Ask The Expert Harmon Meek
Dear Artspert:
My husband and I were talking today about bronze sculpture. When an artist has a foundry create a bronze is it still a unique piece of original art? We were wondering how bronze sculptures are made? What are the different things we should look for when we see a bronze sculpture?
Signed, Living in the Bronze Age
Dear Bronze Age,
Metal sculptures can be created in steel, stainless steel, aluminum, iron, bronze, copper, and many other various alloys. Depending upon the creator’s desires, they can be made as standalone works or in multiple copies called “editions”. For many centuries most metal sculptures have been made out of bronze, which is copper and tin, and is usually cast from molds. The two most usual forms of casting are “sand” molds and “lost-wax” molds.
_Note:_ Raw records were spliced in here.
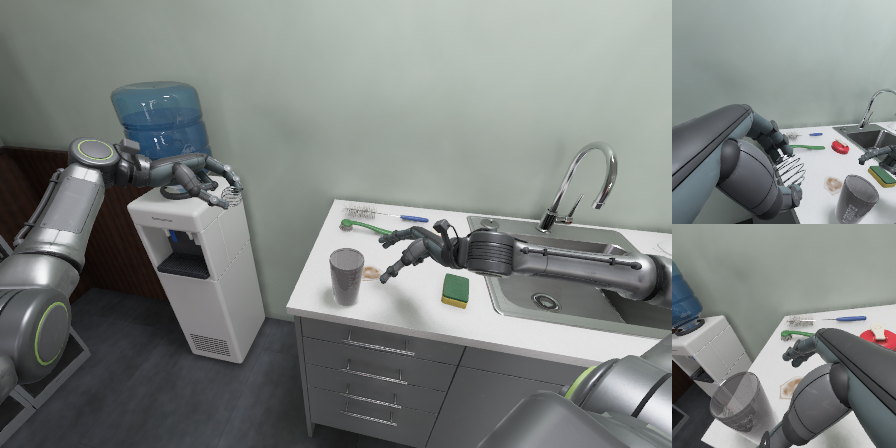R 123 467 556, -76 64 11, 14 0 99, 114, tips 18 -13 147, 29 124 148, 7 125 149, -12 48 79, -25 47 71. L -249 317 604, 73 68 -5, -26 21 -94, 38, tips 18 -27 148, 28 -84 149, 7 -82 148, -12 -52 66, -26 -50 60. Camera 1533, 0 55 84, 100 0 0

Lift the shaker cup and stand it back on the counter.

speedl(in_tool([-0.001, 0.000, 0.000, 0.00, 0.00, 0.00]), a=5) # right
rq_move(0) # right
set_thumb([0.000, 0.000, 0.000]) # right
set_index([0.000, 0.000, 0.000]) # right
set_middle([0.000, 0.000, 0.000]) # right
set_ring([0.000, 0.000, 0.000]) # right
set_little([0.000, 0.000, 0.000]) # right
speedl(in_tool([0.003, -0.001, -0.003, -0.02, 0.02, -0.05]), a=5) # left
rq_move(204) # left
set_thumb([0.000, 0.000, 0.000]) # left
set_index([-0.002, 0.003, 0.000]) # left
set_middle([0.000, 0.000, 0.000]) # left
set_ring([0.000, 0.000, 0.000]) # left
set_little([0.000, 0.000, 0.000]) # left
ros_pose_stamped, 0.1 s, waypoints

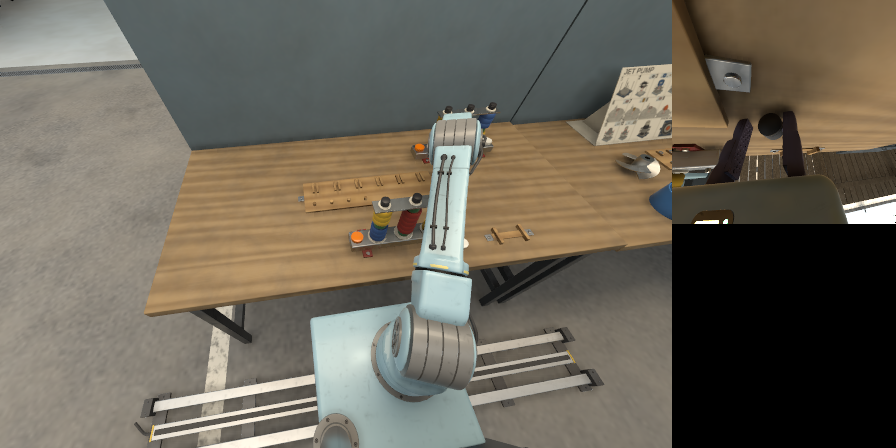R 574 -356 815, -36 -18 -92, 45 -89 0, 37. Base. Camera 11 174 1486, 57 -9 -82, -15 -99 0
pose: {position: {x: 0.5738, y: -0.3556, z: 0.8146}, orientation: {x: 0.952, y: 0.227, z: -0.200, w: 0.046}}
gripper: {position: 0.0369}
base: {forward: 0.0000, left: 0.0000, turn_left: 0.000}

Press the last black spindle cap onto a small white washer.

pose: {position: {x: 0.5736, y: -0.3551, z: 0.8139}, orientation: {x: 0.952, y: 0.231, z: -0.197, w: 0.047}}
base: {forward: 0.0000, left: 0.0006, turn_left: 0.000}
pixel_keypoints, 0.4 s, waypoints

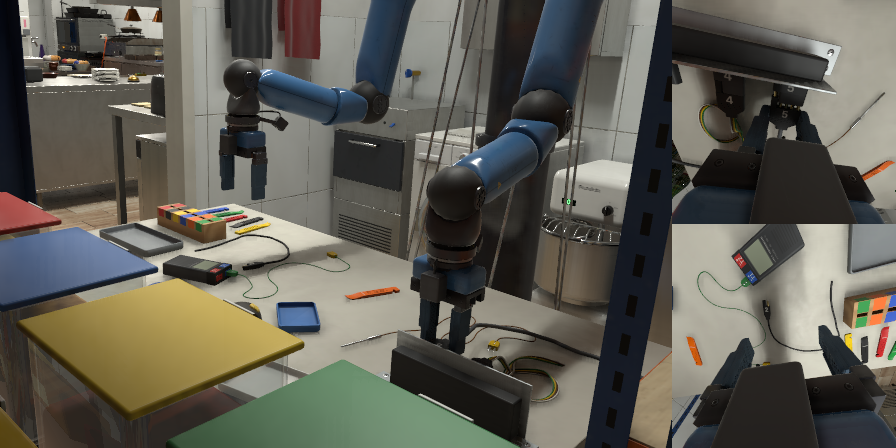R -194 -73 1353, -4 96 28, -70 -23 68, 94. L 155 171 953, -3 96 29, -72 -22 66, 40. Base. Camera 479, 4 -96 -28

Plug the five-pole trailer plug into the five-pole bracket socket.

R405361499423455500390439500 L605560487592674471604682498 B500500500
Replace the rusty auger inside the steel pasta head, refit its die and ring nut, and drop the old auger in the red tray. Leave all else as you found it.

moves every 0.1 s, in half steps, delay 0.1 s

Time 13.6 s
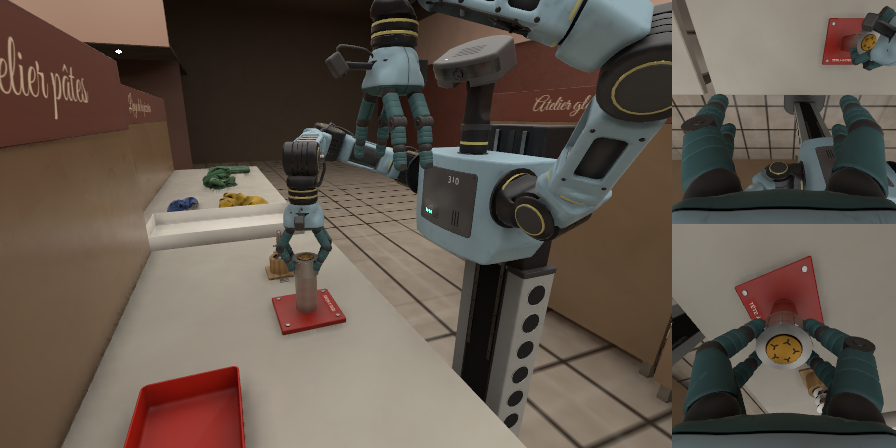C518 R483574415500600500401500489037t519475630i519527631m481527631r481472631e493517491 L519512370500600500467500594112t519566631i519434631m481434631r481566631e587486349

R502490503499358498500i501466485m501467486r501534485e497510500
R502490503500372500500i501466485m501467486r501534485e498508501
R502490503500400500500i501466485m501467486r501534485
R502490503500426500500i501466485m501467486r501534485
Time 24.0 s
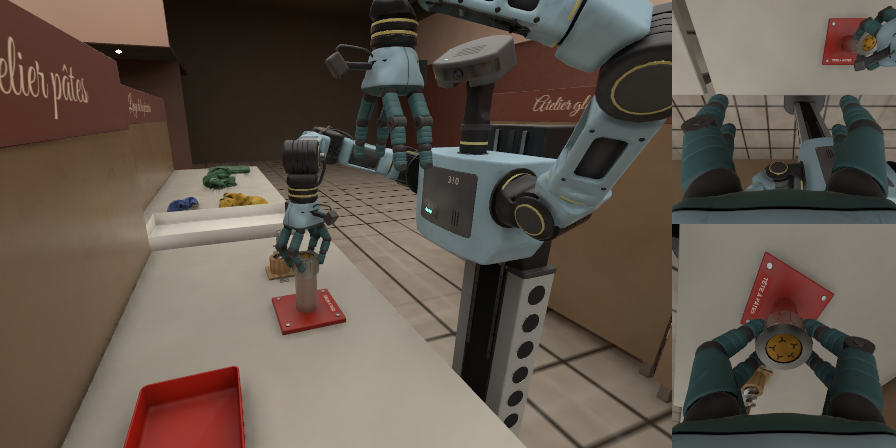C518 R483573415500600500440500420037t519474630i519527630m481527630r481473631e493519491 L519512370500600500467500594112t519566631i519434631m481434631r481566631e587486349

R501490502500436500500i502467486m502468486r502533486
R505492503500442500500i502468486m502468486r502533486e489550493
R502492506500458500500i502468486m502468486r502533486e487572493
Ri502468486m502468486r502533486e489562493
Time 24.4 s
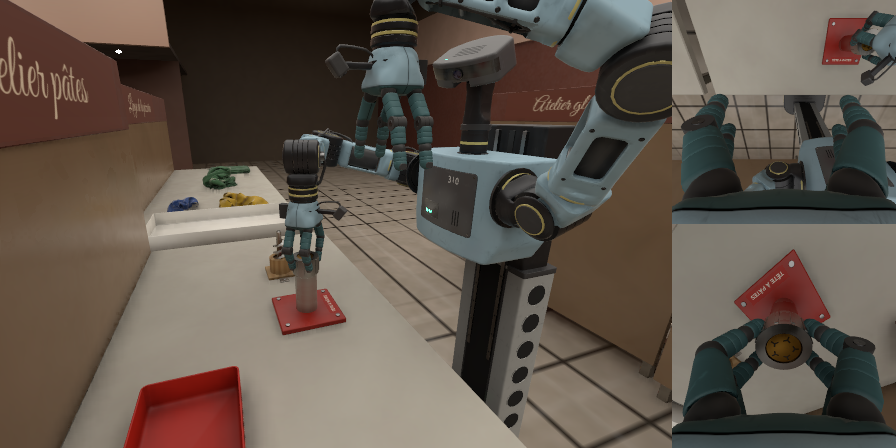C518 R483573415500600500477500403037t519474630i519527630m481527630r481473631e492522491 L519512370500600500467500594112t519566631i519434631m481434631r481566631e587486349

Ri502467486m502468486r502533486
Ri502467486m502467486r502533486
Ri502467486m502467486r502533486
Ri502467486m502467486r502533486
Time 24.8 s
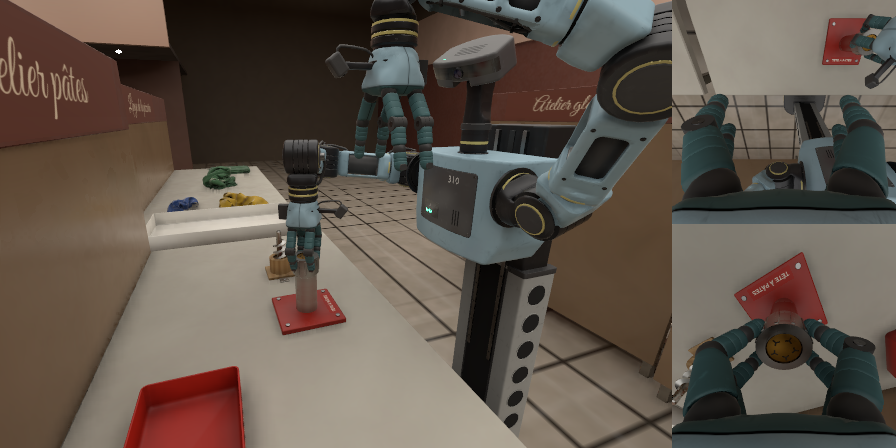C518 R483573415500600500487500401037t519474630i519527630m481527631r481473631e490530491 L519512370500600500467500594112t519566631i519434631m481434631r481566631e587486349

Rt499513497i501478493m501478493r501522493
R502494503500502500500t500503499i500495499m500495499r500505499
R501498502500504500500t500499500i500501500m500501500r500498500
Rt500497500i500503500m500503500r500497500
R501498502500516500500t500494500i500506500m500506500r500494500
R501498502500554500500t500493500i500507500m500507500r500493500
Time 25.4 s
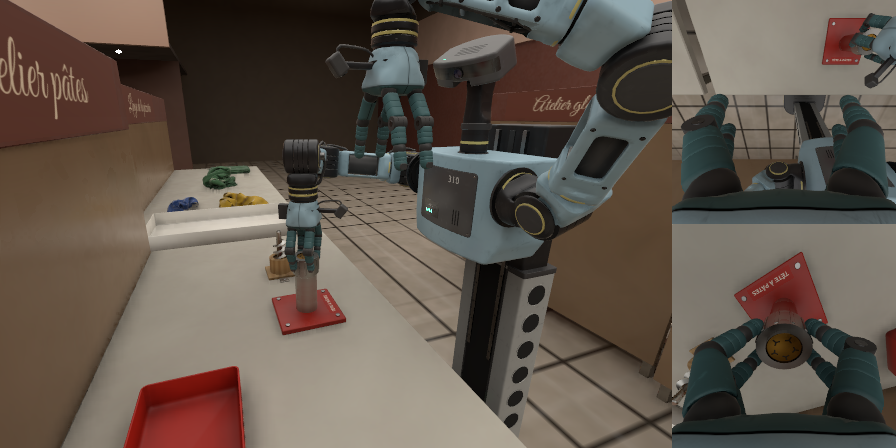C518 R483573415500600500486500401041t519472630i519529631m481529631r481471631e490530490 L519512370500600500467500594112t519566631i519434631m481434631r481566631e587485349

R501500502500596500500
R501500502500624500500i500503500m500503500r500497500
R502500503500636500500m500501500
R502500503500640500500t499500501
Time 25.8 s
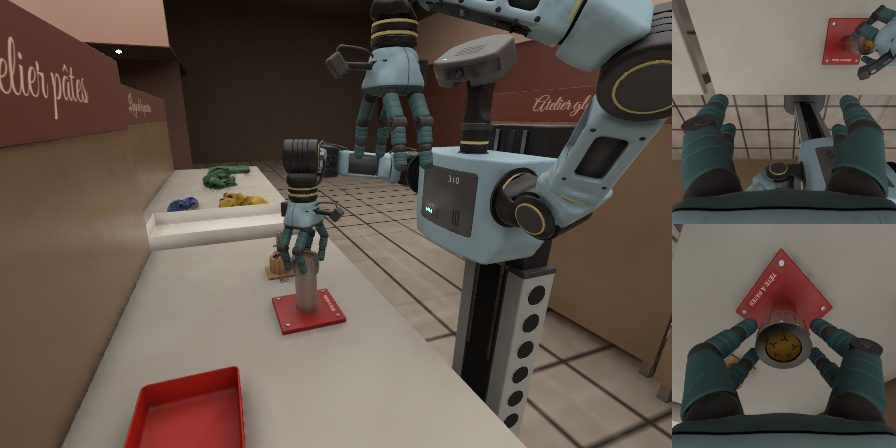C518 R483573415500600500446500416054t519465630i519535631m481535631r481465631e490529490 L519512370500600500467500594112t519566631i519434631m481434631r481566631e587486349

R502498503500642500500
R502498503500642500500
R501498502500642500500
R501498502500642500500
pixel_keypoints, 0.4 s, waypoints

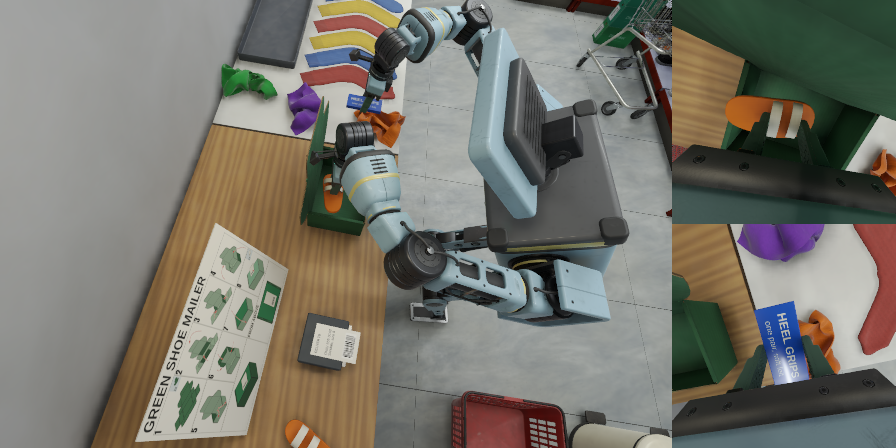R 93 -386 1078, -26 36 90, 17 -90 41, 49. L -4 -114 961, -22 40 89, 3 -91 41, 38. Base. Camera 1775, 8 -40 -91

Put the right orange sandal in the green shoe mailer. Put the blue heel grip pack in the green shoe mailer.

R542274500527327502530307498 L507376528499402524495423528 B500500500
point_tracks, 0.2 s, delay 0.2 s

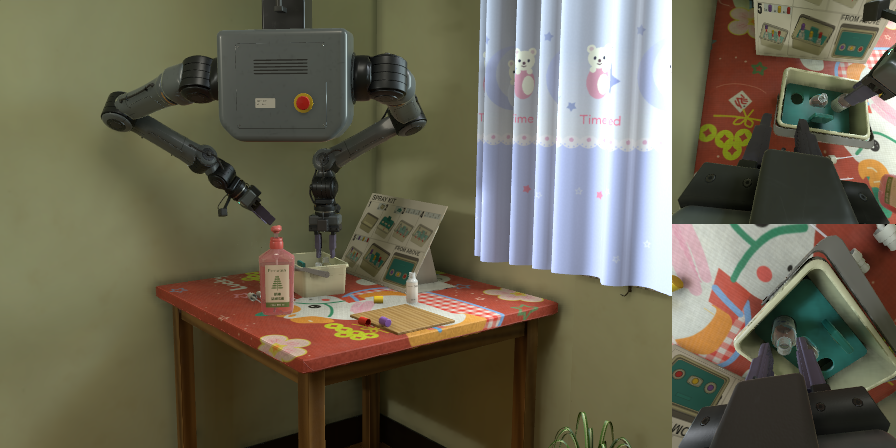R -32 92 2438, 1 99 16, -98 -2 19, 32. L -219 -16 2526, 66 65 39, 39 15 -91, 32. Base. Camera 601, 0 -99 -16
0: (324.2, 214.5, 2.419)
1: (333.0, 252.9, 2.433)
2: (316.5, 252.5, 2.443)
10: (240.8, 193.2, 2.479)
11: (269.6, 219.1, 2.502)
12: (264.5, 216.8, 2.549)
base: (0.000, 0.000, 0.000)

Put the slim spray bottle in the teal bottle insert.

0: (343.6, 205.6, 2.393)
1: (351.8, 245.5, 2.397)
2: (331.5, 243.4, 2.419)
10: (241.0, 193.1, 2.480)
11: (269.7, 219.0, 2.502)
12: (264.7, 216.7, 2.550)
Without getting too technical, essentially in sand molds an existing stone, metal, or wood object has its form pressed into a sand box and then removed before the molten bronze is poured into the mold. With “lost-wax” technique the artist creates the sculpture in a modeling wax; which after molding in a plaster, the molten bronze melts away the wax and takes its same form.
The question of uniqueness of bronzes relates to the term “edition”. It is possible for an artist to create a single, unique bronze, but it is more typical for a sculptor to produce a single sculpture in a limited, numbered edition of identical multiples. Prior to the 20th century bronze editions were not regulated by any self-imposed rule. For example the most famous Edgar Degas ballet dancer “Little Dancer of Fourteen Years” from 1881 was cast using lost-wax after the artist’s death and twenty-eight are known to exist. Today U.S.
Customs allows editions of 10 or fewer to travel as fine art, without duty in and out of this country as if were “unique”. Any numbered editions beyond ten would be subject to a duty as a “multiple”.
Because of the high costs associated with casting bronze, many sculptors have had their sculpture cast in Italy, not only for cost savings but also for Italy’s centuries old expertise.
Additionally many sculptors today lower the retail selling prices by creating editions of 25, 50, 75, 100 or more. This does not infer that these higher editions are to be avoided just know that when it comes time to sell those works there are possibly many others competing to sell their same sculpture.
O f course there are also fake bronzes, known in the art world as “surmolages”. Most typically these appear in highly desired works such as Frederic Remington bronzes. These restrikes are made from original bronzes and are fractionally smaller than the originals.
There are also “pot–metal” bronzes cast by the hundreds that show up in decorator and quasi-antique shops which should only be purchased as inexpensive lawn or interior decorations and not confused with fine art.
Bronzes should carry the foundry name, artist’s signature, edition size and number of the piece in hand such as 6/9 or VI/IX and possibly the date. Sometimes these markings, made when the piece is cast, are very obscure or faint and sometimes on the underside and covered by a marble base the bronze sits atop.
Bronzes may also come in different colors called “patina” created by specially mixing combinations of chemicals that are painted on by brush after the bronze has been molded and heated by flame torch. The patina of a bronze can also be affected by the elements it is exposed to such as salt air (turns black), uric acid (turns green), repeated hand touching (polishes to shiny gold luster), normal exposure (turns dark brown).